Put all three of those ingredients together, and you have a marriage -- you have the basic building block of society. So if we wanted to concisely define marriage according to how God created it, we would say that it is this:
A marriage is the creation of a new civilly-recognized family unit, composed of one created man and one created woman who have committed to hold fast to one another separate from their former families.
That’s a marriage.
And it has God’s stamp of approval because he created it to be just that. But more than just God’s approval, such a union has God’s protection.
And we see this to be the case if we move to the next time we encounter this statement of what a marriage is in Scripture. We read it being quoted by Jesus himself in Matthew 19...so let’s now turn there together.
This chapter has some similarities to our text in Matthew 5, but also some differences.
Jesus has travelled South away from Galilee and is now in the region called Perea, which was the general area in which the governor of Israel (Herod) lived.
And just to bring you up to speed on this guy Herod, you might remember that he didn’t get along too well with the prophet who came before the Messiah -- John the Baptist. Herod actually had John murdered. And the reason for his imprisonment and subsequent murder was on account of the fact that the prophet dared to question the evil ruler’s divorce.
Now, imagine that you are one of the Pharisees, and you want to have Jesus killed. And he’s coming through town really close to where Herod lives. And there’s already a buzz about him coming, so Herod will probably be curious about what Jesus will do and say -- he’ll be sure to have his people around.
So what you come up with is this brilliant idea -- if John was murdered for condemning Herod’s divorce...then all we have to do is have Jesus make a similar statement and he’ll be trapped and then Herod will do the same thing to him.
So we read in Matthew 19:3 that the “Pharisees came up to him and tested him by asking, “Is it lawful to divorce one’s wife for any cause?””
Now, there were two general factions of Pharisaical doctrine in play during the time of Christ… that is, there were two “schools” of traditional Jewish religion -- the Shammaic and the Hillelic schools. The Shammaic school taught that divorce was not permitted for any circumstance at all. But the Hillels taught that divorce was permitted for a host of reasons.
So the Pharisees were hoping that Jesus would deny the Hillelic view and affirm the Shammaic view. And in so doing, he would be writing his own death warrant.
But Jesus of course answers them with such wisdom and insight that no such thing happens. He says, beginning in verse 4: “Have you not read that he who created them from the beginning made them male and female, and said, ‘Therefore a man shall leave his father and his mother and hold fast to his wife, and the two shall become one flesh’? So they are no longer two but one flesh. What therefore God has joined together, let not man separate.”

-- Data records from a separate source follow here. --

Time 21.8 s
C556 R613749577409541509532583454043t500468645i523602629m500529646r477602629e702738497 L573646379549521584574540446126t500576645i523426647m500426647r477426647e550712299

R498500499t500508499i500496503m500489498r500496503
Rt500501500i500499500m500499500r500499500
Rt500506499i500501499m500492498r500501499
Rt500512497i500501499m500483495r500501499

Notice that Jesus doesn’t play the Shammaic or the Hillelic game. He doesn’t go to rabbinic authority -- he goes to Creation authority. He doesn’t go back a few decades. He goes back to the very beginning.
The Lord’s point is that God created mankind as male and female in order that marriage might occur. God didn’t create male mankind only. Nor did he create woman from the man and then walk away. No. He created two complementary and empirically distinct sexes in order that marriage might occur in the manner and for the function he prescribes -- one man and one woman joining together to become one new recognized family unit for the purpose of fulfilling the dominion mandate.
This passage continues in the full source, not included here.